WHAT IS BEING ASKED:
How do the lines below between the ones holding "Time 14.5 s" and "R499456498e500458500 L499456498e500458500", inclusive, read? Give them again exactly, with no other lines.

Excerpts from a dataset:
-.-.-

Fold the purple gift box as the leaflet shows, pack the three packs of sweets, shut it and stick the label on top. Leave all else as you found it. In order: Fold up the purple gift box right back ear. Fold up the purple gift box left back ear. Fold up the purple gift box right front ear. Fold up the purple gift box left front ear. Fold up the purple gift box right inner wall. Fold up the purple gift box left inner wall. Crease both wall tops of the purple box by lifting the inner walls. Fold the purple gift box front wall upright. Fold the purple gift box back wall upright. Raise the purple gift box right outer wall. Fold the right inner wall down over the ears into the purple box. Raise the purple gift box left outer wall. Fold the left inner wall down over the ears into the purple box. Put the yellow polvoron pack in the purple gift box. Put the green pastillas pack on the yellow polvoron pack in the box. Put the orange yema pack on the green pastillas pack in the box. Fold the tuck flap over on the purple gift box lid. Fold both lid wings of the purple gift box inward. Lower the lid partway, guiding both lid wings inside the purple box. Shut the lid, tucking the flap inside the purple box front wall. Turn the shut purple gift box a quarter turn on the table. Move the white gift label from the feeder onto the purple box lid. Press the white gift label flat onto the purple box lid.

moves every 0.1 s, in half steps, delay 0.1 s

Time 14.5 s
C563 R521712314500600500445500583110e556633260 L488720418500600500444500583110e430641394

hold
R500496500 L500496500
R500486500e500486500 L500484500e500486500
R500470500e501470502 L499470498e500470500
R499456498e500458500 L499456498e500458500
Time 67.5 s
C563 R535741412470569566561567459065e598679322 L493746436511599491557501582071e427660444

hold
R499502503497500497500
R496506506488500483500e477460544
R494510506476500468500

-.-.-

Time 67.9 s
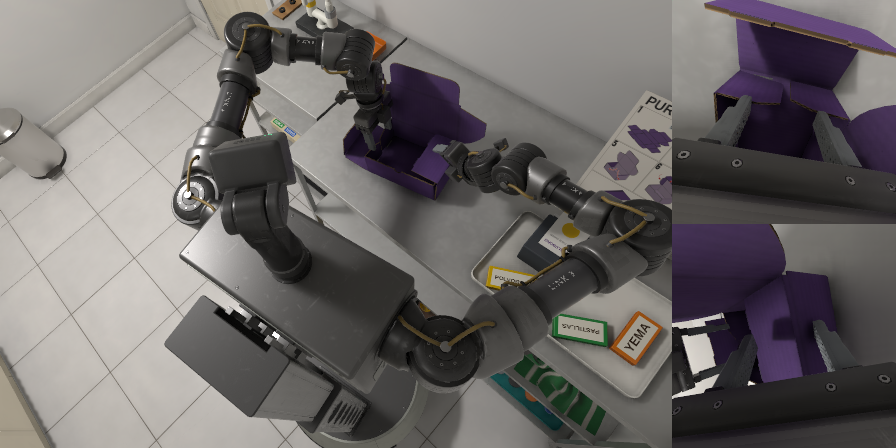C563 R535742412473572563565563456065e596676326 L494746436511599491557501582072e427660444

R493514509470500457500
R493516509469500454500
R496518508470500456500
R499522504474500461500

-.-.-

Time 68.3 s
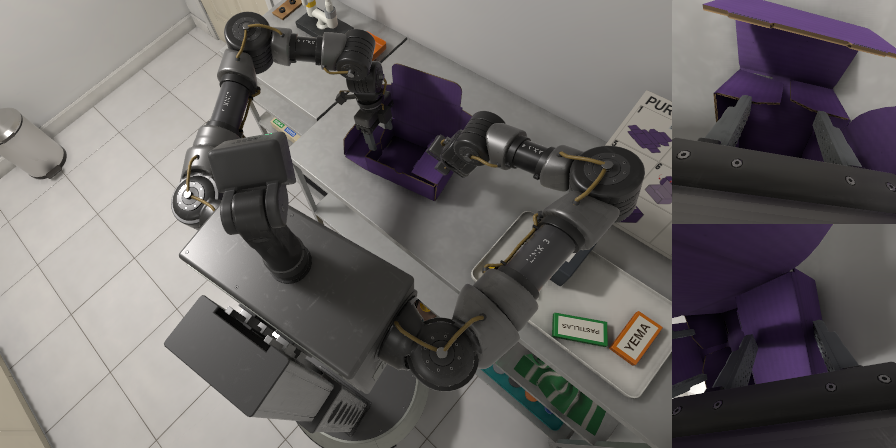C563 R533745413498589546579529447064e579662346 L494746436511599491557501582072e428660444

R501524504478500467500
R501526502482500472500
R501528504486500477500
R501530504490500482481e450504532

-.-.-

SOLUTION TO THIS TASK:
Time 14.5 s
C563 R521712314500600500445500583110e556633260 L488720418500600500444500583110e430641394

hold
R500496500 L500496500
R500486500e500486500 L500484500e500486500
R500470500e501470502 L499470498e500470500
R499456498e500458500 L499456498e500458500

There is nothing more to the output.